Gas stoves have reputation for being good to cook with, but they are really quite bad for everything else that happens in the kitchen – like inhaling air. Indoor fas stoves can actually make your kitchen air quality worse than a highway’s. Thankfully, electric stove technology has improved to the point that the cooking benefits of gas are negligible compared to a quality stove.

So if you’re in need of a new stove, go electric.

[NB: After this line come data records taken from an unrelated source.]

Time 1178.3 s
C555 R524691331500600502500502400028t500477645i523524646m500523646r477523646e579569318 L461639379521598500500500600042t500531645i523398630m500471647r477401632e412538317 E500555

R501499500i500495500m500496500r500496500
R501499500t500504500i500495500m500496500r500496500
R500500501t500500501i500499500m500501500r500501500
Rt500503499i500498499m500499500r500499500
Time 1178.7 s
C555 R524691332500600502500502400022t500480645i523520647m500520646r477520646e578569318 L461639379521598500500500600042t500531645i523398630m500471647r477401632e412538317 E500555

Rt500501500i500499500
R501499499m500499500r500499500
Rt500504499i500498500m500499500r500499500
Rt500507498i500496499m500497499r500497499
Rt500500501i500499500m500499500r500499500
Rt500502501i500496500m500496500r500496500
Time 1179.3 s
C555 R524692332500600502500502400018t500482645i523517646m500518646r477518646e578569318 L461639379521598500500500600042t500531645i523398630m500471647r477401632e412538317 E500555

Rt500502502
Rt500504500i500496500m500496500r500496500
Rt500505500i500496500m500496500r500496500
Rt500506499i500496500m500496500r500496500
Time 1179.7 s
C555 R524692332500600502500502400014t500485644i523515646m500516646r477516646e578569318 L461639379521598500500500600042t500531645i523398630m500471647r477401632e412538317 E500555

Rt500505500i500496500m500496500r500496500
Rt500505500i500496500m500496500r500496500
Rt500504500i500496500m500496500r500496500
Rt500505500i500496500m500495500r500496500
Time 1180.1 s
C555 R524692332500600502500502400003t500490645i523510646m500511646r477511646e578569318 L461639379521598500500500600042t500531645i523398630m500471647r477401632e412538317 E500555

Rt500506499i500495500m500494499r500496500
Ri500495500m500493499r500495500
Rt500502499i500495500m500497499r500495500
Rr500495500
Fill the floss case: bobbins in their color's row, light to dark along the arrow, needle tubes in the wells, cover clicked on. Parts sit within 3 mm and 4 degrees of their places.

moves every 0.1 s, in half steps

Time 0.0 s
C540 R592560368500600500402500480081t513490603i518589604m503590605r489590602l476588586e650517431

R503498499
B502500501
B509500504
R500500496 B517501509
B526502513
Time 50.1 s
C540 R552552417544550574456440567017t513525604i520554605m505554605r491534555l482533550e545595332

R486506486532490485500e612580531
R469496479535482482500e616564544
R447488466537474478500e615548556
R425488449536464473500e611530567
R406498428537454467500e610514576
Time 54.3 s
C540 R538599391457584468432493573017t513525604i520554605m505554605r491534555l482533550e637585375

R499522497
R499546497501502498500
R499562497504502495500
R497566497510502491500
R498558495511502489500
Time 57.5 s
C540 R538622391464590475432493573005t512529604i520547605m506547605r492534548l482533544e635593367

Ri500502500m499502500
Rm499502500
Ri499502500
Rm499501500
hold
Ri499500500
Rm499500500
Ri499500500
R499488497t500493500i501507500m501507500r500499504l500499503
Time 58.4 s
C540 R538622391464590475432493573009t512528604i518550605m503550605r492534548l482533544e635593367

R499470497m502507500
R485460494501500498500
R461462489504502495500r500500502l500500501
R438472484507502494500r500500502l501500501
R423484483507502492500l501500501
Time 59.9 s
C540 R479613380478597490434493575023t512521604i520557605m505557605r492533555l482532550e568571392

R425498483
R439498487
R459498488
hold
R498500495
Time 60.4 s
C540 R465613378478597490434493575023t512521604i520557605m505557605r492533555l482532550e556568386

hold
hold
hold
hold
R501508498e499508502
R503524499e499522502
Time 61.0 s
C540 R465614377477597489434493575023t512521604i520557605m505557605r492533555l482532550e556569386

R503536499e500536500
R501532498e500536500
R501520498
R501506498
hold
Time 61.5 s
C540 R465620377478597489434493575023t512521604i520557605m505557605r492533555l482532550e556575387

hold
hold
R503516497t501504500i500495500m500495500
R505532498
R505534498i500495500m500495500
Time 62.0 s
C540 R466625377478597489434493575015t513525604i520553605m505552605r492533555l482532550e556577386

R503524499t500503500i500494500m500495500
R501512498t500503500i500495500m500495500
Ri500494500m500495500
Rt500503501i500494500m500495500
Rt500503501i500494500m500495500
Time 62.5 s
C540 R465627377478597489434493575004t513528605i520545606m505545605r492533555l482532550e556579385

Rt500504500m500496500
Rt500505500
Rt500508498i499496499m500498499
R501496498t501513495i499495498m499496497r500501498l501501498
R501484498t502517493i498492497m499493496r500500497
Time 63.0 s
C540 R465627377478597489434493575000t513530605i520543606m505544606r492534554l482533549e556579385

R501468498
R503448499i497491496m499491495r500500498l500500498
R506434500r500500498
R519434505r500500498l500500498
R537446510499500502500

On the air-quality front, at least, the evidence against gas stoves is damning. Although cooking food on any stove produces particulate pollutants, burning gas produces nitrogen dioxide, or NO2,, and sometimes also carbon monoxide, according to Brett Singer, a scientist at the Lawrence Berkeley National Laboratory who studies indoor air quality. Brief exposures to air with high concentrations of NO2 can lead to coughing and wheezing for people with asthma or other respiratory issues, and prolonged exposure to the gas can contribute to the development of those conditions, according to the EPA. Homes with gas stoves can contain approximately 50 to 400 percent higher concentrations of NO2 than homes with electric stoves, often resulting in levels of indoor air pollution that would be illegal outdoors, according to a recent report by the Rocky Mountain Institute, a sustainability think tank. “NO2 is invisible and odorless, which is one of the reasons it’s gone so unnoticed,” Brady Seals, a lead author on the report, says.